O poder da palavra | Monge Genshô

O poder da palavra | Monge Genshô

O poder da palavra através dos tempos tem sido desacreditado, mas uma frase ou algo dito a um povo pode mudar tudo.

Antes da época dos Descobrimentos, capitaneada por Portugal e Espanha, a China construiu enormes navios, muito maiores do que as caravelas, e um almirante (Zheng He) (1371 – 1433)  se propôs a explorar os mares do mundo e os outros países, levando seus navios pelo mar do sul da China até lugares muito distantes. A China se chamava, então, a si mesma, o Império do Centro. Como em algum momento alguém chamou a grande China Song, de o Império do Centro, um imperador, logo a seguir, achou que nada poderia ser encontrado entre os bárbaros e que não valia a pena aquele esforço de construir esquadras e grandes navios de transporte. Pensava-se que era melhor que a China ficasse concentrada em si mesma.

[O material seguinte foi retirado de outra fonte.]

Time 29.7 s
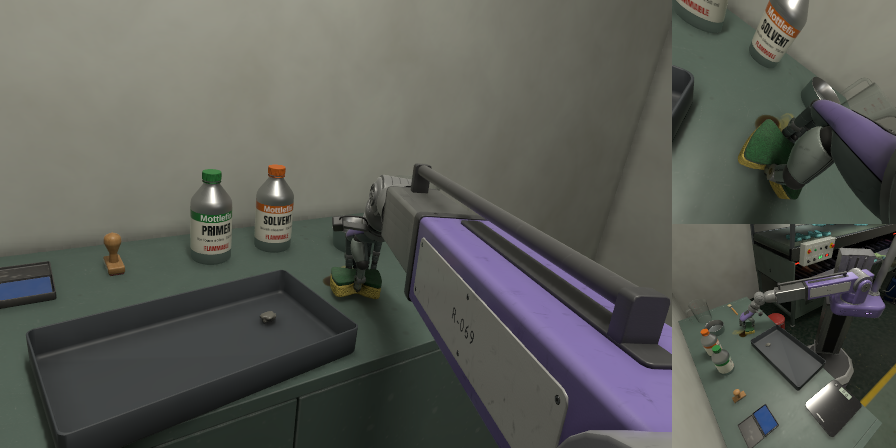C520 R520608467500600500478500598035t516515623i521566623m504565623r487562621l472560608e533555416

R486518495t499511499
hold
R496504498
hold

Outro imperador proibiu invenções, porque tudo o que era bom já tinha sido inventado, e uma coisa nova poderia ser uma desvantagem ao destruir o mundo tão perfeito como já estava. 

No início do século XX, um congressista americano propôs que se fechasse o departamento de patentes dos Estados Unidos, porque tudo já havia sido inventado e não havia mais nada para inventar. Se percorrermos a história da humanidade, os exemplos desse tipo são inúmeros. Ideias expressas em palavras mudam destinos de nações, mudam os acontecimentos, mudam a própria história, levando, de um lado para o outro, as nações e os destinos de milhões de pessoas.

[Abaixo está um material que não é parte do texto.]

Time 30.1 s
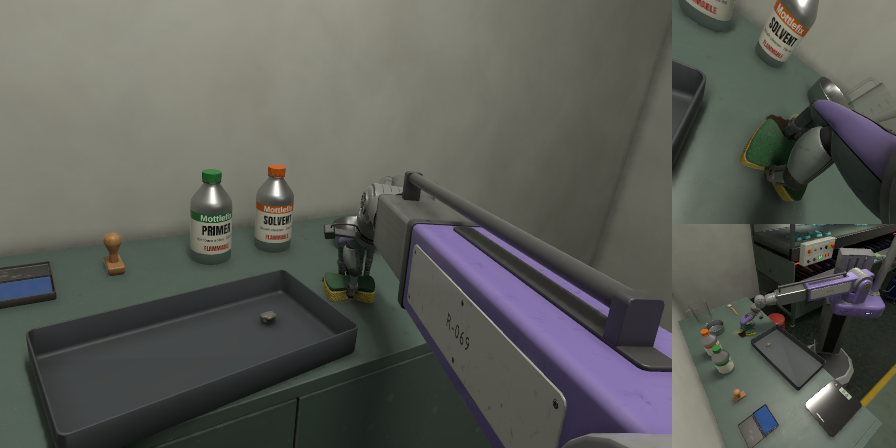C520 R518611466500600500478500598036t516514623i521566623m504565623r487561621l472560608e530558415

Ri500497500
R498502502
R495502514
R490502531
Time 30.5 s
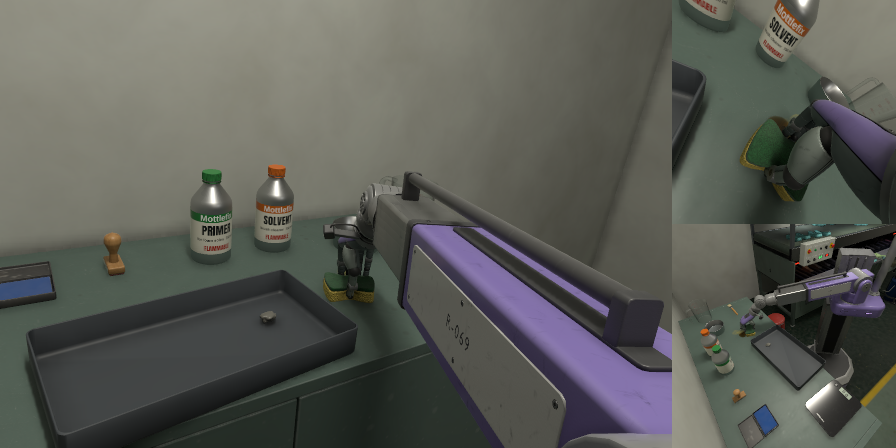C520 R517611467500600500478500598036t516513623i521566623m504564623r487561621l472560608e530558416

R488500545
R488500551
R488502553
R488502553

A mera declaração de que a Alemanha precisava de espaço vital levou à invasão da Rússia, da Polônia, desencadeou a Segunda Guerra Mundial e matou milhões. O desprezo e a dúvida pela ciência levam às condutas irracionais e elas são sempre expressas em palavras. 

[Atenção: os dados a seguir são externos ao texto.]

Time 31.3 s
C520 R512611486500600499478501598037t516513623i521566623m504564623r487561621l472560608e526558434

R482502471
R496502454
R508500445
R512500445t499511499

Buddha ressaltou que um dos caminhos para escaparmos do sofrimento era o entendimento correto, pensamento correto, fala correta, ações corretas. Correto, aqui, quer dizer ideal, a mais correta possível. A palavra original quer dizer, mais proximamente, “ideal”, do que correto. Por essa razão, nós devemos cuidar muito daquilo que dizemos, porque o que falamos tem enorme influência e pode mudar as vidas de muitas pessoas. 

Não vigiar as próprias palavras é como deixar que os acontecimentos andem sem rédeas, é como propiciar um comportamento selvagem e irracional, baseado no egoísmo em vez de na solidariedade. Pensamentos e palavras devem expressar compaixão e retidão. Por esta razão, quando não temos certeza do ideal, melhor cultivarmos o silêncio e a quietude. Porque nos sentamos em zazen, acima de tudo, para termos clareza e lucidez sobre nossa mente e assim levar o mundo na direção do ideal e não da individualidade. 

Às vezes, perguntam-me como devemos cuidar da nossa autoestima. E digo que, na verdade, de autoestima o mundo não está falto: o mundo está falto de sentimentos de compassividade, de consideração pelos outros. É a expressão desse amor que é a manifestação da lucidez encontrada no zazen.

Teishô Matinal proferido por Meihô Genshô Sensei, abril de 2021.